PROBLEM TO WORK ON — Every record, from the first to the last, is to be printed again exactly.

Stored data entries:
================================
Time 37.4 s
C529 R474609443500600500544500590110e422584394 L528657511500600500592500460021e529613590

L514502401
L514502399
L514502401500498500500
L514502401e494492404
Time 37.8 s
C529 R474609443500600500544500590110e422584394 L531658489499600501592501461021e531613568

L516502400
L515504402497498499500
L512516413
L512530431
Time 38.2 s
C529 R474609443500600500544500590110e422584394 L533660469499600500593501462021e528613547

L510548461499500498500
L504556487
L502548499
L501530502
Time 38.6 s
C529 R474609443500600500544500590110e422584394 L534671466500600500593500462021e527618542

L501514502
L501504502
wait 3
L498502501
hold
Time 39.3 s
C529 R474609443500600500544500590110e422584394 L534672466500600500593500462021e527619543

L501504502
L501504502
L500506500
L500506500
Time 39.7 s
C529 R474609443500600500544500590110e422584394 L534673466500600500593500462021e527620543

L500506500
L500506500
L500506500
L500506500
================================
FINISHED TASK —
Time 37.4 s
C529 R474609443500600500544500590110e422584394 L528657511500600500592500460021e529613590

L514502401
L514502399
L514502401500498500500
L514502401e494492404
Time 37.8 s
C529 R474609443500600500544500590110e422584394 L531658489499600501592501461021e531613568

L516502400
L515504402497498499500
L512516413
L512530431
Time 38.2 s
C529 R474609443500600500544500590110e422584394 L533660469499600500593501462021e528613547

L510548461499500498500
L504556487
L502548499
L501530502
Time 38.6 s
C529 R474609443500600500544500590110e422584394 L534671466500600500593500462021e527618542

L501514502
L501504502
wait 3
L498502501
hold
Time 39.3 s
C529 R474609443500600500544500590110e422584394 L534672466500600500593500462021e527619543

L501504502
L501504502
L500506500
L500506500
Time 39.7 s
C529 R474609443500600500544500590110e422584394 L534673466500600500593500462021e527620543

L500506500
L500506500
L500506500
L500506500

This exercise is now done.